Ses yeux m'examinent et me scannent
rapidement. Elle a vu la trace laissées
par les entraves à mes poignets avant que je les dissimule rapidement avec mes
bracelets. Un sourire de compassion apparut sur ses lèvres.
-
Ma pauvre enfant...
Tu es tombée sur un sadique?
Aicha dit cela très
bas, dans un murmure, afin que je sois la seule à l'entendre. Elle mettait les
mots sur la nature exacte de l'homme. Ce que je savais déjà et que
j'avais oblitéré au fond de ma conscience active. J’avais peur qu’elle devine
aussi ma nature profonde.
La jeune femme
s’approcha de moi, je la sentis préoccupée comme une grande sœur, effrayée.
-
Ce n’est rien. Tu
n’as rien vu, dis-je, troublée par son attitude.
Je n’avais pas
besoin qu’elle me prenne en pitié. Autour de nous, la fête était à son
paroxysme. Le service de traiteurs apportait le gâteau d’anniversaire de
Serguei au milieu de l’allégresse générale.
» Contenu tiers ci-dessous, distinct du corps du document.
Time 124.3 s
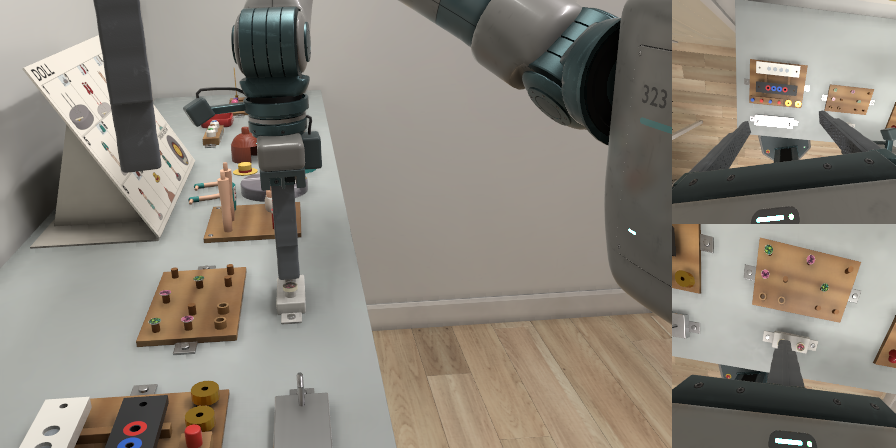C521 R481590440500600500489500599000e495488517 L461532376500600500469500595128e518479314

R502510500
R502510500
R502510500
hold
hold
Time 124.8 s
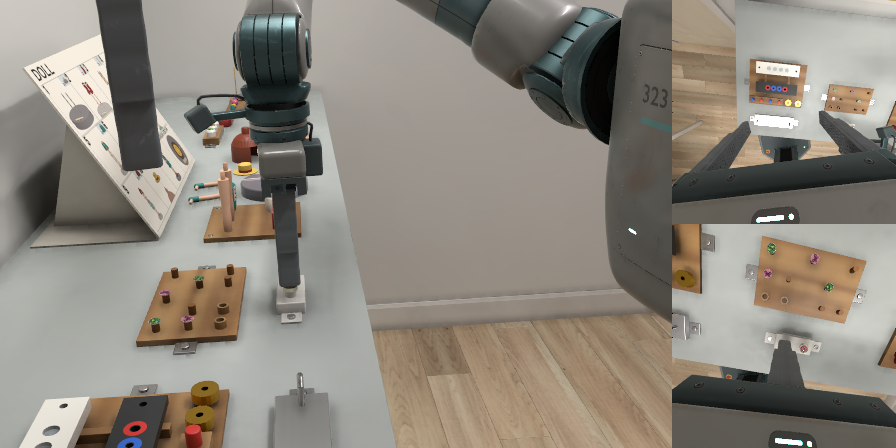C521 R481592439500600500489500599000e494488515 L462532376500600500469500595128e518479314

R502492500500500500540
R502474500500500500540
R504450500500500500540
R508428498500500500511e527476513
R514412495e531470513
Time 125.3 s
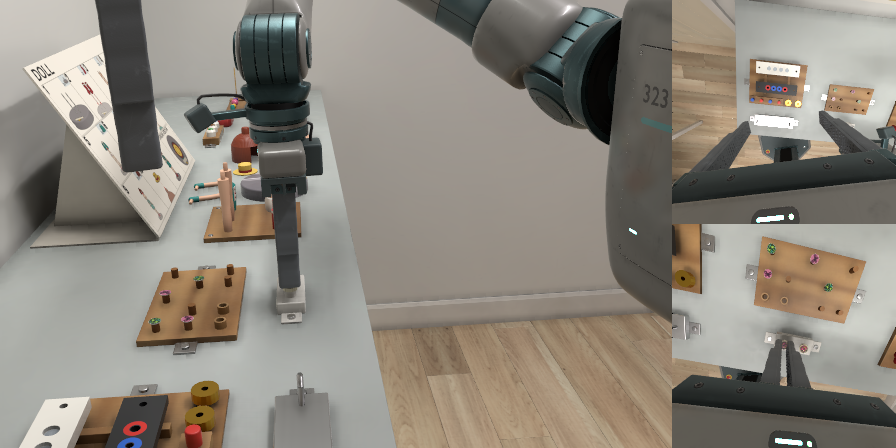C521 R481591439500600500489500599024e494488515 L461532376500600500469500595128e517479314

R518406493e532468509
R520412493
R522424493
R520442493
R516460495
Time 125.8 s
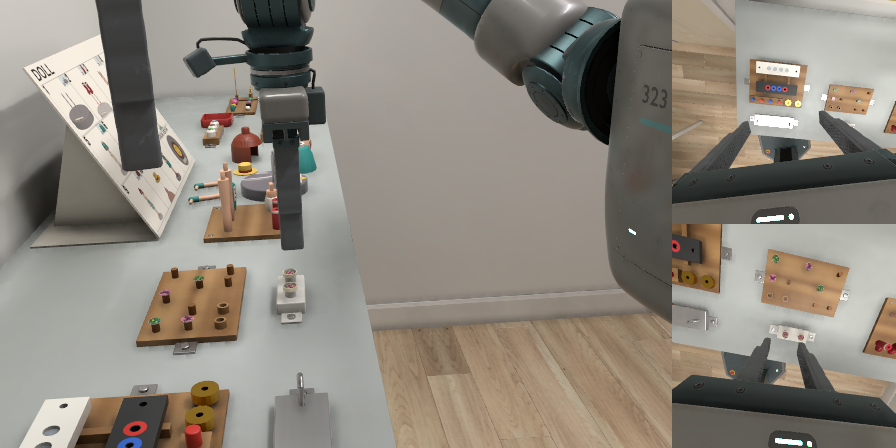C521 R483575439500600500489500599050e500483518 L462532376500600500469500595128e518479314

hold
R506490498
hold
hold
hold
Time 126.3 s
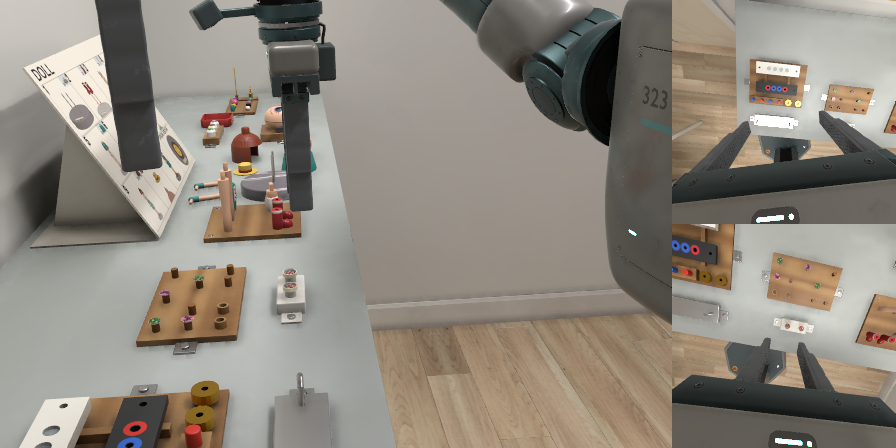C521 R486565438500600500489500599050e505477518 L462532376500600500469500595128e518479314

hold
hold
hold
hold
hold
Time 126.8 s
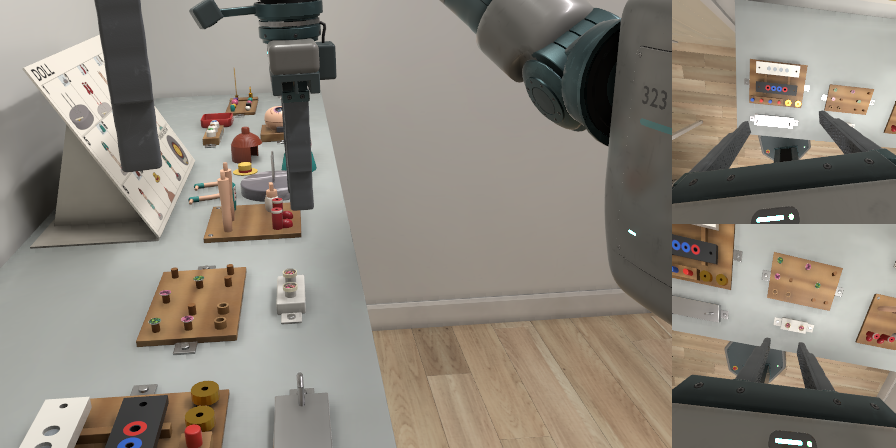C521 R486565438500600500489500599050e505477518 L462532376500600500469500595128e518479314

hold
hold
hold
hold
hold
Elle soupira en secouant la tête.
-
Comment tu
t’appelles?
-
Éva.
-
Éva, tu joues à un
jeu dangereux.
-
Il m’a expliqué les
règles, je lui fais confiance.
-
Qu’importe. Comment
peux-tu t’abandonner ainsi à lui? Il pourrait te faire mal…
-
Non. Il a promis.
Ce n’est qu’un jeu. Rien n’est réel.
Xander m’a dit : «
Abandonnes-toi à moi » et je me suis abandonnée à lui.
Comme le fleuve quand
il se jette à la mer. Le fleuve ne se pose pas de question. Il se perd dans une
entité plus grande, plus puissante. J’étais ce fleuve.